During his final years, Bradbury spoke about UFOS and aliens several more times.
Jim Cherry interviewed Bradbury for Arizona Republic August 31,
2000 (reprinted in Conversations with Ray Bradbury, Steven L. Aggelis,
editor, 2004).
Cherry: “What do you think of alien visitors and UFOs?”
Bradbury: “No such, no way. It's ridiculous; there's absolutely no proof
anywhere, at any time.”
“Wells and
Welles prepared us for the delusional madness of the past fifty years. In fact,
the entire history of the United States and the last half of the twentieth
century is exemplified beautifully in Well's work. Starting with the so-called arrival
of flying saucers in the 1950s, we've had a continuation of a mild panic at
being invaded by creatures from some other part of the universe. It started
with that alien professor who sold hot dogs with saucers of Invaders at the
foot of Mt. Palomar. It then ravened up the years with half-baked sightings to
end in Roswell and while true believers who claimed they never met a bug-eyed
monster they didn't love.
Dr. Hynek
disagreed, and he was the expert on flying saucers hitting the fan, having
started the Center for UFO Studies. People said yes to his truths but snuck off
the next day to Bide-a-Wee Martian Shoals in California, Arizona, and New
Mexico.
The myths
proliferated, all the way from the friendly beasts that invaded Meteor Crater
in my It Came from Outer Space to the incredible mothership landing in
firework illuminations in Close Encounters of the Third Kind. God
reaching down to judge Adam's upstretched hand.
So the
invasions will never cease. Or, not until we landfall Mars, build towns, and become
friendly invaders to the universe. We will arrive in peace, and hopefully go
with God.”
Ray Bradbury only mentioned Roswell in passing, but he recognized the story
as something that had been manufactured by UFO mythmakers. In 2003, Bradbury
had a heated exchange with Paul Davids, the producer of the 1994 Roswell
TV movie. Bradbury was “an arch skeptic,” according to Davids, who said the
disagreement happened at a Hollywood luncheon:
“When he heard that I had made Roswell
he started yelling at me! He started attacking me! Saying ‘what are you doing
making a piece of fiction like that and trying to pass it off as something
that’s true?’”
The last
documented comments by Ray Bradbury on UFOs take us full circle. In 2009, Jeff
Krulik filmed an interview of Bradbury, whom he found “still gracious and full
of life and big ideas.” Almost as an afterthought, Krulik asked him, “Do you
believe in UFOs?” In a hyperbolic reply, Bradbury said that George Adamski
“invented” UFOs, blaming him for the popularity of the belief in them as alien
spaceships. Bradbury described arriving at the 1952 Sou-Westercon:
“I went
down [by] train to go to the science fiction convention in San Diego… in the U.S.
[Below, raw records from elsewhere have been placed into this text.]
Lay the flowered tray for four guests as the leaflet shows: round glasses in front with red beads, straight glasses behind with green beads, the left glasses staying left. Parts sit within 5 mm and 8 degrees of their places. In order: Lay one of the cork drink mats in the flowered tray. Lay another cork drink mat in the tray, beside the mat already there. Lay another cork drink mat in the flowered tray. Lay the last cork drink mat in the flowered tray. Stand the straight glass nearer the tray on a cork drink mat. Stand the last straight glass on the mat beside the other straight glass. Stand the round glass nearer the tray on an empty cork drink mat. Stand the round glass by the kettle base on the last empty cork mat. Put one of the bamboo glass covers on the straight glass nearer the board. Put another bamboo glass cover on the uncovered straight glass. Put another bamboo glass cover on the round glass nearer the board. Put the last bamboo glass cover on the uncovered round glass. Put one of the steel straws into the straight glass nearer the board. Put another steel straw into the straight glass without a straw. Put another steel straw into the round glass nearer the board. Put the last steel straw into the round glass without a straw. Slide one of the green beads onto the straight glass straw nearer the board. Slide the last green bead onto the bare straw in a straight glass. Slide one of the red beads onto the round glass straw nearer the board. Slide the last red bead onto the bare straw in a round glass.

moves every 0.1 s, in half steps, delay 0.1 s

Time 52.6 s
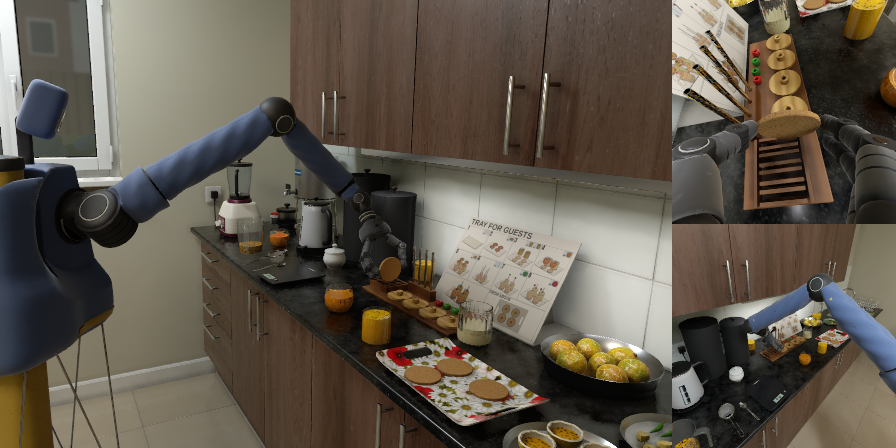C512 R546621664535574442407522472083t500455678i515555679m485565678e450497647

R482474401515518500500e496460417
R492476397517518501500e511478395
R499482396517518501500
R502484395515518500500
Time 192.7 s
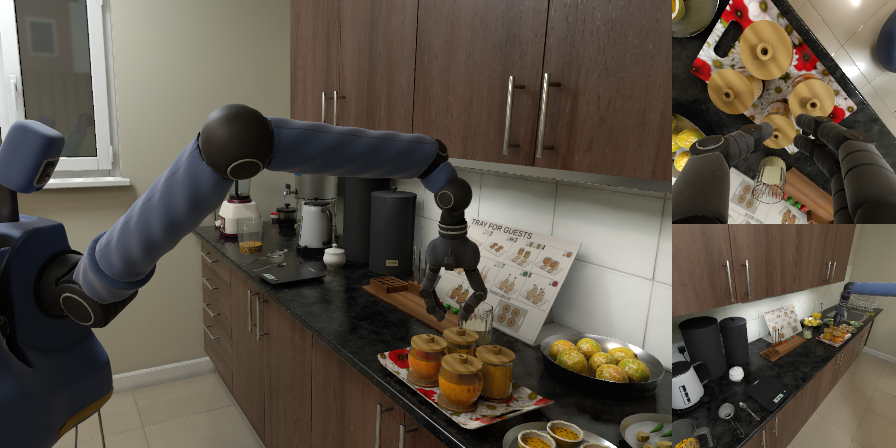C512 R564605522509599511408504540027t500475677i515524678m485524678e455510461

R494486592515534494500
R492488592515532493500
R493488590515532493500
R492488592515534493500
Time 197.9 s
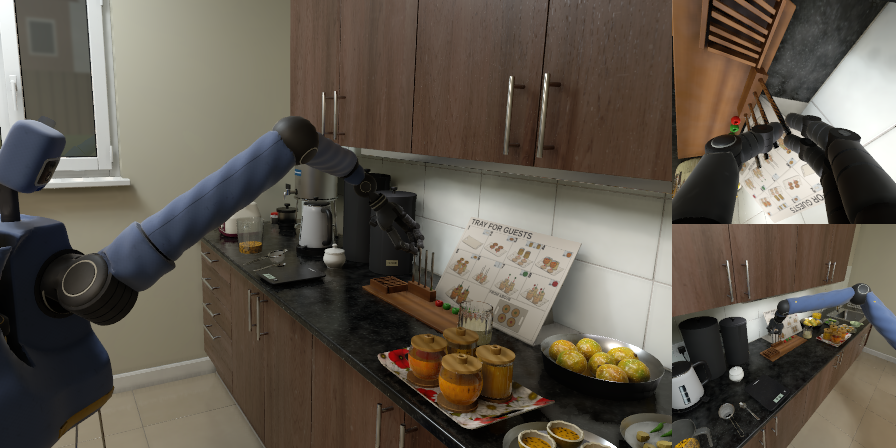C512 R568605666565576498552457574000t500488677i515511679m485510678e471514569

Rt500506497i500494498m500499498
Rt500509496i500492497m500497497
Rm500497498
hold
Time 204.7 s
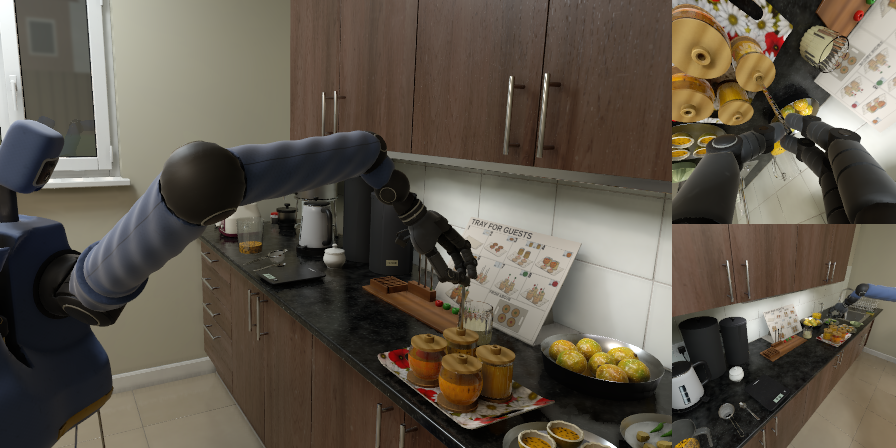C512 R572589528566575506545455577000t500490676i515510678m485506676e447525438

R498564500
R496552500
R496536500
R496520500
Grant Hotel… people were rushing out… ‘We're leaving… [a] man that has a hot
dog stand at the base of Mount Palomar, he's talking about some flying saucers…
He's a nut, stupid nut.’ So I found out that... it was a complete lie that he
made up… and people believed him. I talked on various radio shows and TV shows
and told people not to listen… they asked me about that, I said, ‘Go talk to
that hot dog salesman, it's a complete lie.’”
Ray
Bradbury died on June 5, 2012, at the age of 91. The Los Angeles Times obituary for
Bradbury quoted his view on his writing:
“I’m not a
science fiction writer. I’ve written only one book of science fiction [Fahrenheit
451]. All the others are fantasy. Fantasies are things that can’t happen,
and science fiction is about things that can happen.”
Bradbury
viewed flying saucers from outer space not as science fiction, but as fantasy.
. . .
This article
is an offshoot of a project that began years ago, “Science Fiction vs. Flying
Saucers,” examining the opposition of many of the field’s authors to beliefs
about UFOs. If you’re interested in seeing more on this topic, please let us
know in an email or comment.
CE3K Trivia: George Adamski’s Revenge?
Steven Spielberg’s
Close Encounters of the Third Kind presented a story based on a
potpourri of events, concepts, and legends from UFO lore. Spielberg had scared
moviegoers with Jaws, and all the advertising for CE3K was dark
and menacing, telling us to “Watch the Skies,” and that “We are not Alone.” For
most of the movie, the mystery of the UFOs is treated as menacing, but in
the final act, the Mothership lands we learn that these ancient and
technologically advanced aliens were peaceful and benevolent. Except in appearance, just like George
Adamski’s space brothers.
In 1952, UFO
reports seemed to indicate an impending invasion by monstrous aliens:
June 1952: News of Oskar Linke’s 1950 sighting of a landed saucer with two occupants. July 1952: Jets pursued UFOs invading the airspace over Washington, DC. Aug. 19, 1952: A Florida Scoutmaster was attacked by a fiery blast from a saucer. Sept. 12, 1952: People in West Virginia were menaced by the alien Flatwoods Monster.
As the year
was winding down, there came a plot twist:
Nov. 20,
1952: In the California desert, a flying saucer landed. A beautiful man from
Venus emerged with a message of peace and brotherhood.
Spiritualism,
the Occult, Theosophy and other notions had been thriving in California since
the late 19th century. An example bridging that scene to the UFO
topic would be Guy Ballard of the “I AM’ movement, who claimed that at Mt.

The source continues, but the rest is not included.